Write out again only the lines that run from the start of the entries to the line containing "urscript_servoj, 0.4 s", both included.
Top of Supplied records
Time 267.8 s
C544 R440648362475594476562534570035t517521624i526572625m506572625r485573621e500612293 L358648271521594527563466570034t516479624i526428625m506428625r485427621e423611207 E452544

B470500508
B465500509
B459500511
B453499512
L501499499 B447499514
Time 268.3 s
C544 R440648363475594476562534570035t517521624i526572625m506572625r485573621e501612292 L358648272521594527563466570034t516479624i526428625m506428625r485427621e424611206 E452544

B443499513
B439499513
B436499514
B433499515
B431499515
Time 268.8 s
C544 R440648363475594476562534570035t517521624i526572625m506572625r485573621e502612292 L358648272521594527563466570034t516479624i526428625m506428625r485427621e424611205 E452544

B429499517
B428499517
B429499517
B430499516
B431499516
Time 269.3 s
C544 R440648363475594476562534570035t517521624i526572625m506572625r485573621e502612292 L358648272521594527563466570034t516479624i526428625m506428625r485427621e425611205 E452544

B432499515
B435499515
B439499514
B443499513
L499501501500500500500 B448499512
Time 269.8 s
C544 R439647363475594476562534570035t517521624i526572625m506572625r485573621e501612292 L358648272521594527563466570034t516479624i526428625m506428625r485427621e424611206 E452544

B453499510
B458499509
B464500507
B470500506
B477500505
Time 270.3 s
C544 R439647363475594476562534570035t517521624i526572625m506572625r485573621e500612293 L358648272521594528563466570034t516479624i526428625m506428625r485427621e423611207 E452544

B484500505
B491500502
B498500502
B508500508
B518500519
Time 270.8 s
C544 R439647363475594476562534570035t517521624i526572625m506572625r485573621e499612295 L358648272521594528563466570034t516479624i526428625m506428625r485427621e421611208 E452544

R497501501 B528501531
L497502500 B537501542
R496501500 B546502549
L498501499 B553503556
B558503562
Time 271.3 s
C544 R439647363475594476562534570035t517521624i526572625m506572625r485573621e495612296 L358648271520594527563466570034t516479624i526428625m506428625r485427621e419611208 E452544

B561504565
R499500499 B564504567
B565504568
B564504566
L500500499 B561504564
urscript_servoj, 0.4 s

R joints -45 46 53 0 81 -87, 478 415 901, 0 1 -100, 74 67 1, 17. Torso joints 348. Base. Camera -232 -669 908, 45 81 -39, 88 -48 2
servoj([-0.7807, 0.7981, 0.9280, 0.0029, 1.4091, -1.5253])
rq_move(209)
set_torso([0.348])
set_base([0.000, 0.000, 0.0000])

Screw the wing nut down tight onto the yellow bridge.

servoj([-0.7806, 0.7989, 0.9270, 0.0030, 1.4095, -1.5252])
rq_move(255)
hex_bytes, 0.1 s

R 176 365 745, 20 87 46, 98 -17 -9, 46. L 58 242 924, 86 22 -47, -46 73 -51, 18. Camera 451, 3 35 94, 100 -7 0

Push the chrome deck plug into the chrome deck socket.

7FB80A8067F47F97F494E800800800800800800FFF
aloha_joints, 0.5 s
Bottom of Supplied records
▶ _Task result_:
Time 267.8 s
C544 R440648362475594476562534570035t517521624i526572625m506572625r485573621e500612293 L358648271521594527563466570034t516479624i526428625m506428625r485427621e423611207 E452544

B470500508
B465500509
B459500511
B453499512
L501499499 B447499514
Time 268.3 s
C544 R440648363475594476562534570035t517521624i526572625m506572625r485573621e501612292 L358648272521594527563466570034t516479624i526428625m506428625r485427621e424611206 E452544

B443499513
B439499513
B436499514
B433499515
B431499515
Time 268.8 s
C544 R440648363475594476562534570035t517521624i526572625m506572625r485573621e502612292 L358648272521594527563466570034t516479624i526428625m506428625r485427621e424611205 E452544

B429499517
B428499517
B429499517
B430499516
B431499516
Time 269.3 s
C544 R440648363475594476562534570035t517521624i526572625m506572625r485573621e502612292 L358648272521594527563466570034t516479624i526428625m506428625r485427621e425611205 E452544

B432499515
B435499515
B439499514
B443499513
L499501501500500500500 B448499512
Time 269.8 s
C544 R439647363475594476562534570035t517521624i526572625m506572625r485573621e501612292 L358648272521594527563466570034t516479624i526428625m506428625r485427621e424611206 E452544

B453499510
B458499509
B464500507
B470500506
B477500505
Time 270.3 s
C544 R439647363475594476562534570035t517521624i526572625m506572625r485573621e500612293 L358648272521594528563466570034t516479624i526428625m506428625r485427621e423611207 E452544

B484500505
B491500502
B498500502
B508500508
B518500519
Time 270.8 s
C544 R439647363475594476562534570035t517521624i526572625m506572625r485573621e499612295 L358648272521594528563466570034t516479624i526428625m506428625r485427621e421611208 E452544

R497501501 B528501531
L497502500 B537501542
R496501500 B546502549
L498501499 B553503556
B558503562
Time 271.3 s
C544 R439647363475594476562534570035t517521624i526572625m506572625r485573621e495612296 L358648271520594527563466570034t516479624i526428625m506428625r485427621e419611208 E452544

B561504565
R499500499 B564504567
B565504568
B564504566
L500500499 B561504564
urscript_servoj, 0.4 s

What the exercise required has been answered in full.